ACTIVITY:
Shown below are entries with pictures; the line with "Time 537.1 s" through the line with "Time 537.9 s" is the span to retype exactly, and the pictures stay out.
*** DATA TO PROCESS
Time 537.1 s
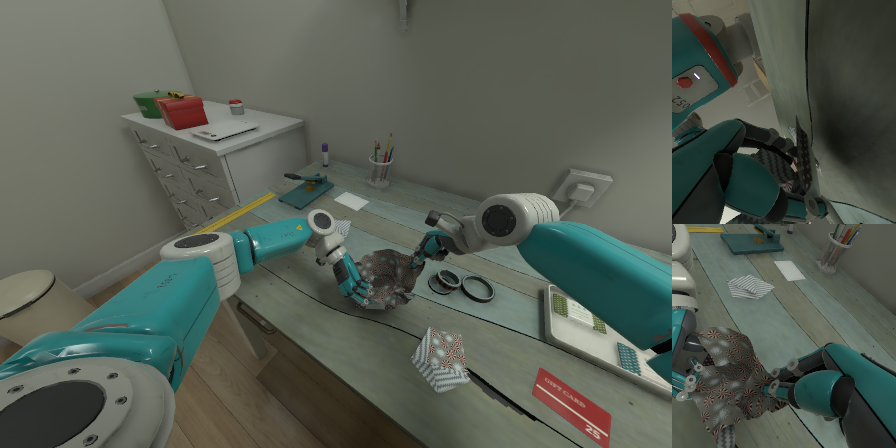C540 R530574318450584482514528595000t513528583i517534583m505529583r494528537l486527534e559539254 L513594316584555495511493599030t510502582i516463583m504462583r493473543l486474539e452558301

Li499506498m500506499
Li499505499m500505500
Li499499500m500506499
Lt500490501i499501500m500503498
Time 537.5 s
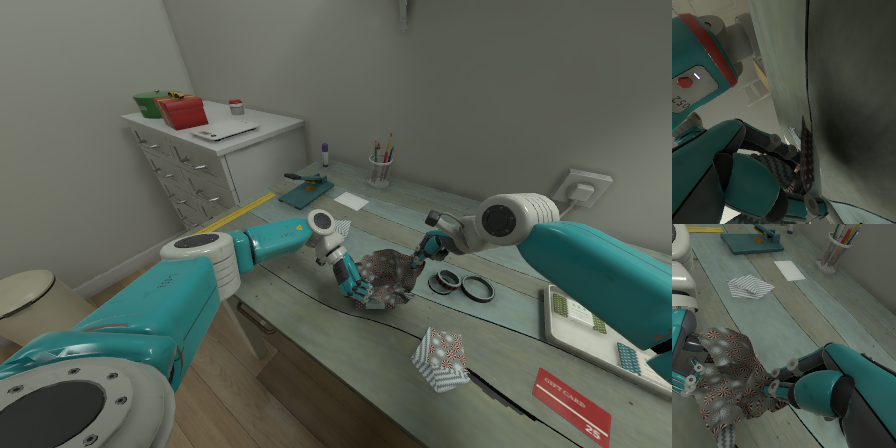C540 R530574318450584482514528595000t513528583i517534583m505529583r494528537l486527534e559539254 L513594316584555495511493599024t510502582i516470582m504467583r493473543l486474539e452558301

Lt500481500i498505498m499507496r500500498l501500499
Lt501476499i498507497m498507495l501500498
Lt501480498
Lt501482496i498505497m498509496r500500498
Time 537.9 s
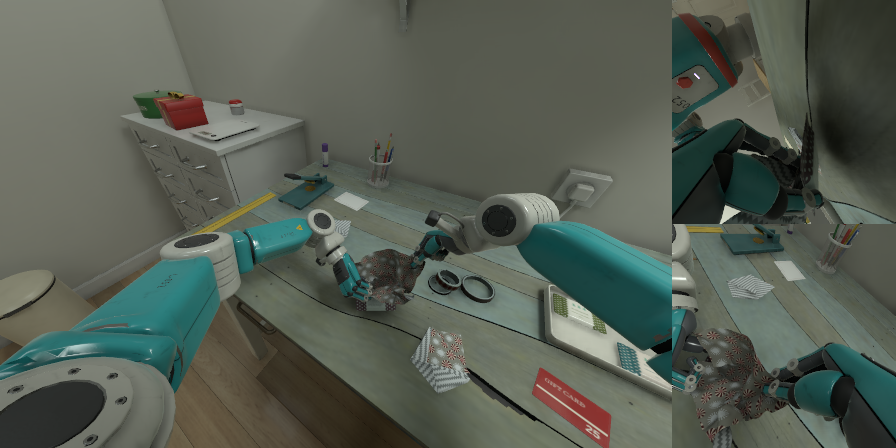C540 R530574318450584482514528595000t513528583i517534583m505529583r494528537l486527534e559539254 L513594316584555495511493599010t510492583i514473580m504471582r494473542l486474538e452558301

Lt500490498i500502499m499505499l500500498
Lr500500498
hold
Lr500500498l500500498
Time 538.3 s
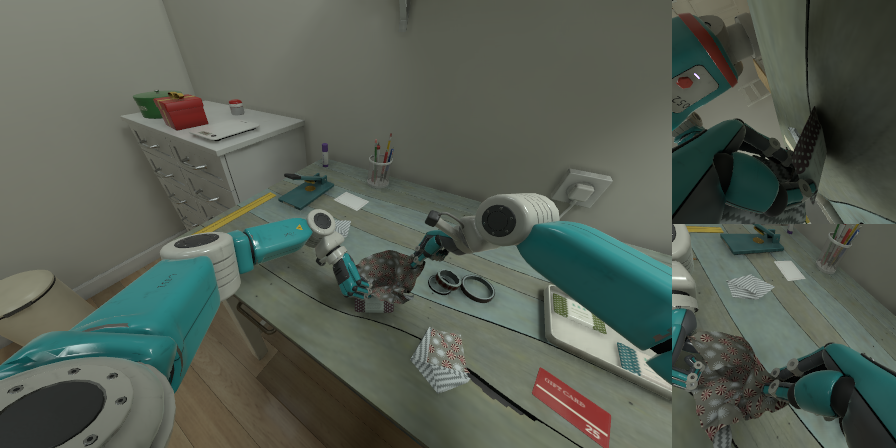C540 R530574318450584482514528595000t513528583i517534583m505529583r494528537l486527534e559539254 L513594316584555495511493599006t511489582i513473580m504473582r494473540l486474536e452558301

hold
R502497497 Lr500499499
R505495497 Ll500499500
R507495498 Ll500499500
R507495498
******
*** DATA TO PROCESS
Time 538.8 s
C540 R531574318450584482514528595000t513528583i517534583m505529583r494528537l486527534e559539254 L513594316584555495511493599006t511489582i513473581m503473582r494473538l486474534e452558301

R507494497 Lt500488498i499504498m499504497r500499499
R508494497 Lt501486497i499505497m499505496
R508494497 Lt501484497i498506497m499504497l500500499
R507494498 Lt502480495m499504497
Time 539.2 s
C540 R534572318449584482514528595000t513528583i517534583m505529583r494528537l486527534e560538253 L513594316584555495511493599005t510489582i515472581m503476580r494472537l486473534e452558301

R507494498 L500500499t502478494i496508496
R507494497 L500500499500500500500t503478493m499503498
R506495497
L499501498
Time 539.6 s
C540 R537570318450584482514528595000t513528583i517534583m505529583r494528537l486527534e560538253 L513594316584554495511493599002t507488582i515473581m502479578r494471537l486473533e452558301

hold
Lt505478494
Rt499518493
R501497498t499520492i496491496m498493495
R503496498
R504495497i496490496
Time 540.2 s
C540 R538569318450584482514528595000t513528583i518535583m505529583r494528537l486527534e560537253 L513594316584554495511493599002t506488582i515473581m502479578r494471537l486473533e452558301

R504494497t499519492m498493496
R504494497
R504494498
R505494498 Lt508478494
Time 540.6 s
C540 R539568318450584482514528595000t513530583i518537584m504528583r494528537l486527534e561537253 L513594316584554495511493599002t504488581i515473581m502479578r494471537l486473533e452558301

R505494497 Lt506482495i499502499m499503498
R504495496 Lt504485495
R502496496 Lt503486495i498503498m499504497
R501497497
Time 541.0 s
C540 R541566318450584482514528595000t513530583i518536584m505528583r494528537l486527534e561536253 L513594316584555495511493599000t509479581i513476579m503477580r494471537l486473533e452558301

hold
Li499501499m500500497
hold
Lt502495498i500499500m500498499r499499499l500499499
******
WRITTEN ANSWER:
Time 537.1 s
C540 R530574318450584482514528595000t513528583i517534583m505529583r494528537l486527534e559539254 L513594316584555495511493599030t510502582i516463583m504462583r493473543l486474539e452558301

Li499506498m500506499
Li499505499m500505500
Li499499500m500506499
Lt500490501i499501500m500503498
Time 537.5 s
C540 R530574318450584482514528595000t513528583i517534583m505529583r494528537l486527534e559539254 L513594316584555495511493599024t510502582i516470582m504467583r493473543l486474539e452558301

Lt500481500i498505498m499507496r500500498l501500499
Lt501476499i498507497m498507495l501500498
Lt501480498
Lt501482496i498505497m498509496r500500498
Time 537.9 s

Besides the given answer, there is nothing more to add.